DNA纳米球测序（DNBSEQ）是目前发展最为迅速的测序技术之一，广泛应用于基因组学和转录组学研究。最近，DNBSEQ-G99和G400设备发布了一种新的PE300测序选项，主要推荐用于扩增子分析。鉴于其每流式细胞前所未有的高数据产量，新的PE300试剂盒可能是各种测序任务的绝佳选择，但我们发现在一次运行中组合不同类型的DNA文库可能会导致数据中出现不希望的伪影。在本研究中，我们调查了我们在DNBSEQ PE300运行中首次观察到的偶尔的读取交叉污染。这种现象，我们称之为“软件污染”，并不是实际的污染，而是主要表现为不正确的正向/反向读取配对，不正确的解复用，或“数字嵌合”读取。虽然很少，但是这些工件在我们分析的所有运行中都可以找到，包括几个MGI演示数据集（PE100和PE150）。在这项研究中，我们证明了这些伪影主要是由于邻近DNA纳米球产生的测序信号分辨率不正确，导致正向和反向读取混合或不正确的解复用。在插入序列的长度小于读取长度的读对中，伪影最常发生。基于少数外部NA12878人类外显子组测序数据，我们得出DNBSEQ数据中的总不正确配对率与Illumina数据相当。总的来说，只有当同时测序的文库具有明显不同的插入大小分布或流动池负载时，这个问题才会影响分析结果。此外，我们在这里证明了原始DNBSEQ数据可能包含约2%的光学重复，这是由于流细胞中dnb位点的邻近相同的影响。

本文章由计算机程序翻译，如有差异，请以英文原文为准。

查看原文本刊更多论文

Analysis of Software Read Cross-Contamination in DNBSEQ Data.

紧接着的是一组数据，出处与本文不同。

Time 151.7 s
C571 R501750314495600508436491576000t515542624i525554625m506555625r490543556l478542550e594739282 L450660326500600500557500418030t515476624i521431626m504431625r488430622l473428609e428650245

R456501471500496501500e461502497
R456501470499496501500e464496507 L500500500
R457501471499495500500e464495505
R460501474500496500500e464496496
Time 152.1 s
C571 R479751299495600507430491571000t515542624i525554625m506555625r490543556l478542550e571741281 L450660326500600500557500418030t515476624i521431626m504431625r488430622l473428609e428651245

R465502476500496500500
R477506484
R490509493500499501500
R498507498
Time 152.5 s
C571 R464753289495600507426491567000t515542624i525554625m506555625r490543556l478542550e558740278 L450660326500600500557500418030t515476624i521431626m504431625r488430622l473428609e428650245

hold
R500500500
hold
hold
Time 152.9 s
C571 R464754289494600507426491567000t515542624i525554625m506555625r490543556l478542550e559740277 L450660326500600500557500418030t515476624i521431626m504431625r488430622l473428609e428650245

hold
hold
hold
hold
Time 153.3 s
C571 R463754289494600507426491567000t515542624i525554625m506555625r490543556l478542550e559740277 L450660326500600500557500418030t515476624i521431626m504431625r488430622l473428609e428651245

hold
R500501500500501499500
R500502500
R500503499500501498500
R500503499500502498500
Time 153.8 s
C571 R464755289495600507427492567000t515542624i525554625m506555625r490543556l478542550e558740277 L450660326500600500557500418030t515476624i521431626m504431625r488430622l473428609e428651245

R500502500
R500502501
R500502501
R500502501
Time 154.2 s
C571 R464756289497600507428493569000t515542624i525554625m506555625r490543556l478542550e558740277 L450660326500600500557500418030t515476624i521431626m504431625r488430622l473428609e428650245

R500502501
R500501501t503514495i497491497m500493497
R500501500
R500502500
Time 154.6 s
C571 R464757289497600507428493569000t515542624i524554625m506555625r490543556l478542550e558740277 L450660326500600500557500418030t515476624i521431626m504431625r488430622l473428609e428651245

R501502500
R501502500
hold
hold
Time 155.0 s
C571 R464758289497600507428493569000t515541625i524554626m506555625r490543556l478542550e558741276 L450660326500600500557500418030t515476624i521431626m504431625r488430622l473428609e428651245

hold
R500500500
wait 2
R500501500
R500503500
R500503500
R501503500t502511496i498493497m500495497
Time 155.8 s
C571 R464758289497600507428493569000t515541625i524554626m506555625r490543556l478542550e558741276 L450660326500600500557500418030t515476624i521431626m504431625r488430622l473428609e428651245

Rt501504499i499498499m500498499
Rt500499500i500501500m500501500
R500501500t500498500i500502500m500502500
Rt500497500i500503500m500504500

DNA nanoball sequencing (DNBSEQ) is one of the most rapidly developing sequencing technologies and is widely applied in genomic and transcriptomic investigations. Recently, a new PE300 sequencing option primarily recommended for amplicon analysis was released for DNBSEQ-G99 and G400 devices. Given their unprecedentedly high data yield per flow cell, the new PE300 kits could be a great choice for various sequencing tasks, but we found that combining different types of DNA libraries in a single run could lead to undesired artifacts in the data. In this study, we investigate the occasional read cross-contamination that we first observed in our DNBSEQ PE300 run. The phenomenon, which we refer to as "software contamination", is not actual contamination but primarily manifests as improper forward/reverse read pairing, improper demultiplexing, or as "digital chimeric" reads. Although rare, these artifacts were found in all runs we have analyzed, including several MGI demo datasets (both PE100 and PE150). In this study, we demonstrate that these artifacts arise primarily from the incorrect resolution of sequencing signals produced by neighboring DNA nanoballs, leading to mixing out forward and reverse reads or improper demultiplexing. The artifacts occur most frequently with read pairs where the length of insert sequence is shorter than the read length. Based on a few external NA12878 human exome sequencing data, we conclude that the total improper pairing rate in DNBSEQ data is comparable to Illumina ones. Overall, the problem only affects the analysis results when simultaneously sequenced libraries have markedly different insert size distribution or flow cell loading. Additionally, we demonstrate here that raw DNBSEQ data might contain ~2% optical duplicates, resulting from the same effect of close neighboring of DNB-sites in the flow cell.

求助全文

通过发布文献求助，成功后即可免费获取论文全文。去求助

来源期刊

Biology-Basel Biological Science-Biological Science

CiteScore

5.70

自引率

4.80%

发文量

1618

审稿时长

11 weeks

期刊介绍： Biology (ISSN 2079-7737) is an international, peer-reviewed, quick-refereeing open access journal of Biological Science published by MDPI online. It publishes reviews, research papers and communications in all areas of biology and at the interface of related disciplines. Our aim is to encourage scientists to publish their experimental and theoretical results in as much detail as possible. There is no restriction on the length of the papers. The full experimental details must be provided so that the results can be reproduced. Electronic files regarding the full details of the experimental procedure, if unable to be published in a normal way, can be deposited as supplementary material.